To help us with large test data, we should visualize the test data. It is much easier to understand the relationships with charts than reading a yaml file. Graphviz is an opensource graph visualization software. Dot language is used by graphviz to create the graph. As we are mostly using python for our develop, we use the python version of graphviz to generate our chart.

To visualize our test data, I wrote a the following script using graphviz to create a chart. And my colleague Rowland add color to the graph so different node types will have different colors.

import json
import os
import uuid
from functools import lru_cache
from typing import Dict, List

import requests
import yaml
from graphviz import Digraph

def draw(nodes: List[Dict[str, str]], edges: List[Dict[str, str]], reverse=False):
    dot = Digraph('g', filename='btree.gv',
        node_attr={'shape': 'record'})

    node_id_to_submitter_id = {}
    for node in nodes:
        submitter_id = node.get("submitter_id")
        node_id = node.get("node_id")
        suffix = f":{node['gencode_version']}" if node.get("gencode_version") else ''

        if submitter_id and node_id:
            node_id_to_submitter_id[node_id] = submitter_id + suffix
        elif submitter_id:
            node_id_to_submitter_id[submitter_id] = submitter_id + suffix
        else:
            node_id_to_submitter_id[node_id] = node_id + suffix

    print(node_id_to_submitter_id)

    for node in nodes:
        n_id = node_id_to_submitter_id.get(node.get("node_id") or node.get("submitter_id"))
        # print(n_id, node.get("submitter_id"), node.get("node_id"))
        dot.node(n_id, fillcolor=get_color(node["label"]), style="filled")

    for edge in edges: 
        src = node_id_to_submitter_id.get(edge["src"]) or edge["src"]
        dst = node_id_to_submitter_id.get(edge["dst"]) or edge["dst"]
        # print(src, dst, edge['src'], edge['dst'])
        if reverse:
            dot.edge(dst, src)
        else:
            dot.edge(src, dst)

    return dot


def draw_yaml(yaml_raw):
    try:
        yaml_dict = yaml.load(yaml_raw)
    except yaml.scanner.ScannerError:
        yaml_dict = json.loads(yaml_raw)

    return draw(yaml_dict['nodes'], yaml_dict['edges'])


def draw_url(url):
    response = requests.get(url)
    print(response.status_code)
    return draw_yaml(response.content)



@lru_cache(maxsize=256)
def get_color(label: str) -> str:
    label = str(uuid.uuid5(UUID_NAMESPACE, label))
    label_color = hex(int("".join(map(str, map(ord, label)))) & 0x00FFFFFF)
    return "#{:f<6}".format(label_color[2:])

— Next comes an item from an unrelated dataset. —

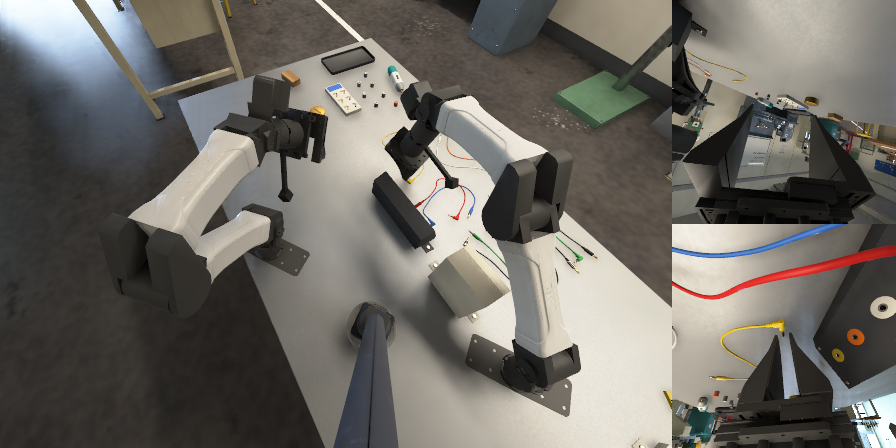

UUID_NAMESPACE_SEED = os.getenv("UUID_NAMESPACE_SEED", "f0d2633b-cd8b-45ca-ae86-1d5c759ba0d1")
UUID_NAMESPACE = uuid.UUID("urn:uuid:{}".format(UUID_NAMESPACE_SEED), version=4)

It simply use dot.node(node_id) to add a node to the chart and dot.edge(src_node_id, dest_node_id) to add an edge to the chart.

Now the data above will be converted to the following chart:

gdc_dev_1585

This is much easier for developers to analyze the data and understanding the relationships between the nodes and edges in the data.

If the above example is not strong enough. Here is another picture. With so many nodes, it will be almost impracticle to understand and remember all the relationships by only reading the yaml file.

gdc_sample

This tool has made our developer work much more joyful.